Don’t Quit, Don’t Quit, Don’t Quit Facing the Giants.

Encouragement

Urging others to persist and persevere in their efforts to attain their goals; stimulating others towards love and good deeds. 

I Thessalonians 5:11, Hebrews 10:24

Jesus sent his disciples out to do kingdom work.  John 14:12

Do you feel encouraged these days? Or is the stress of the holidays wearing on you, emotionally and spiritually?  Christmas Day has come and gone, but the Jesus – whose birth we celebrated – continues to inspire and command and empower us to love God and each other.  So, let’s take a few minutes out of the bustle and busyness of this season to talk about Encouragement and hear how your spouse needs to receive it from you.  Don’t you think love would be even more noticeable if we became experts at Encouragement vs. unintentional discouragement. 

A Worthy Goal: (a little Support from TBI) Don’t stop investing wisely into your marriage and family until your children and friends envy your relationship and want what you have…. “faith expressing itself in love” – Galatians 5:6.

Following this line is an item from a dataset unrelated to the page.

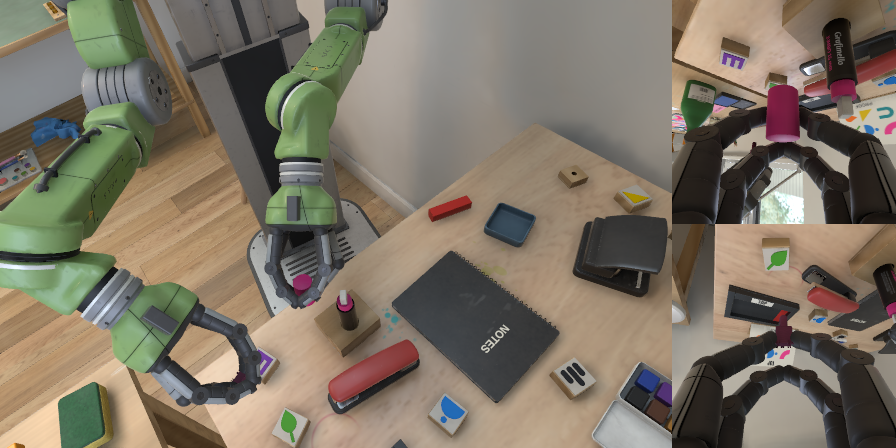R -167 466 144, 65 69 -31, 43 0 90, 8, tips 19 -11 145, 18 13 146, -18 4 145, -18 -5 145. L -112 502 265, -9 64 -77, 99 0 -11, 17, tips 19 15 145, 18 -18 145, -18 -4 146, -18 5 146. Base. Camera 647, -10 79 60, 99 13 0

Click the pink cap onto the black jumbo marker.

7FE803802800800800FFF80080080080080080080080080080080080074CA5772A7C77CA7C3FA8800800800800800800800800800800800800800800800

Set aside a few minutes this week or plan a date night to discuss Encouragement together. 
Husband, would you lead this time?  Please be prepared to lead by reviewing the questions below.  When ready, please initiate a “LOVE (Speak)” time.

LOVE(Speak)  

In the questions below, the phrase “your world” refers to those likes, dislikes, activities, people, challenges and opportunities that occupy your time, engage your thoughts, and receive investments of time, talent, and wealth.

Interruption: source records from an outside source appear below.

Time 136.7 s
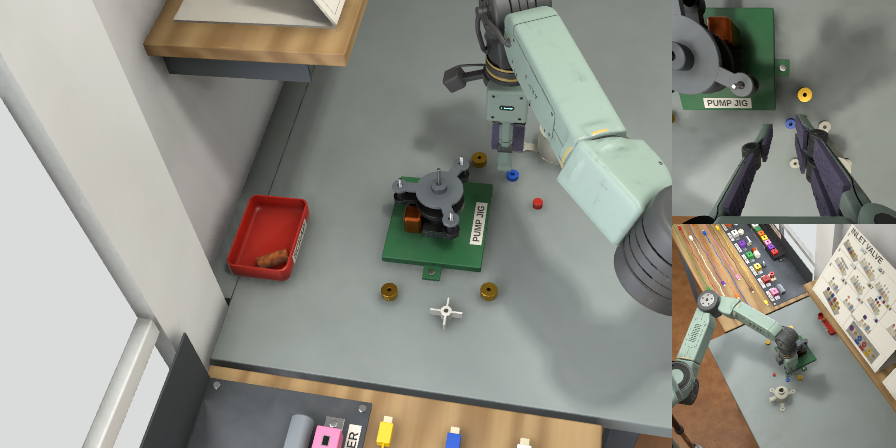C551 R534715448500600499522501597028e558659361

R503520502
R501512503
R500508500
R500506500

1.  Can you list some goals or dreams currently in your heart “to do” or “to be” someday?   ( I want to go on a trip, start a ministry, work with couples, become a small business owner, stop being a small business owner, learn a new language or play an instrument, become the best husband/wife ever; be a better parent, pray more, etc…)

2.  How would you hope to have encouragement shown to you when those dreams and goals are articulated?   (“I am so proud of you for aspiring to that goal.”; “I believe in you.”; “Go for it!”; or just have another person listen without comment or without negative comment…)

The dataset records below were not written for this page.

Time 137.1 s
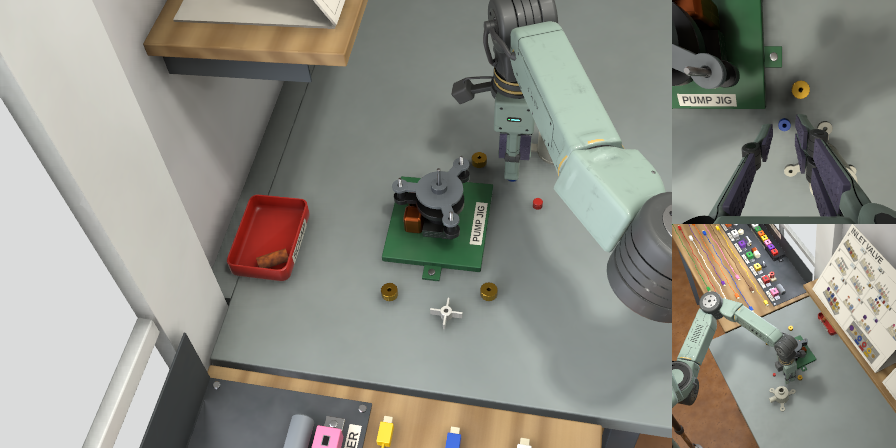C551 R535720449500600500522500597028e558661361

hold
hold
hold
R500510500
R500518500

3.  In your life, what has been the normal reaction of others with whom you’ve shared a dream or idea?

4.  In what ways could you be more encouraging to your spouse? (I could listen more closely and try to feel the excitement he/she is trying to express.; I could turn away from other distractions to look him/her right in the eye then respond positively whether or not I believe he/she will achieve their dream or goal. Etc.)

5.  How does “being allowed to share an idea without being interrupted” fit into your concept of encouragement?  When you share an idea, does it mean you will automatically do it or are you looking for someone to simply hear you out? (Some people speak to think and others think to speak.  When you process things, do you “think first, speak later” or “speak first and hear yourself say it out loud”?)

Application: As a couple, do you meet with each other on a regular basis to discuss schedules, finances, etc.? Consider adding this question to the agenda:”Where do you most need my encouragement and how can I better encourage (keep from discouraging) you?”  (just listen, hold me, tell me you are not going to leave me alone to hurt by myself, etc.?) 

What About the Kids?       Ask – Listen – Respond 

1.  When did your child or child of focus seem discouraged recently?  Do you remember the circumstances?  Did he/she fail at something, receive harsh criticism, lose a friend or a pet, hear an argument?  What caused their discouragement?

2.  How did you respond?  Were you encouraging?  Did you listen well?  Did you offer words to let him/her know you believe in him/her and will always love even if discouragement comes?  Even your asking “Are you sad about something; would you like to tell me about it?” may be a good way to encourage a child. Someone cares enough to ask and listen, hug, care…

Note:  When attempting to meet the relational needs of a child, we may not always “get it right” or “do it well”, but we can make progress as we learn the language of intimacy/relationships.  You are making a difference and perhaps setting a child in the direction of healthier relationships earlier in life than you experienced personally. 

Helping children KNOW they are loved may also be the step they need to personally accept the love of God offered to them for salvation in Jesus Christ.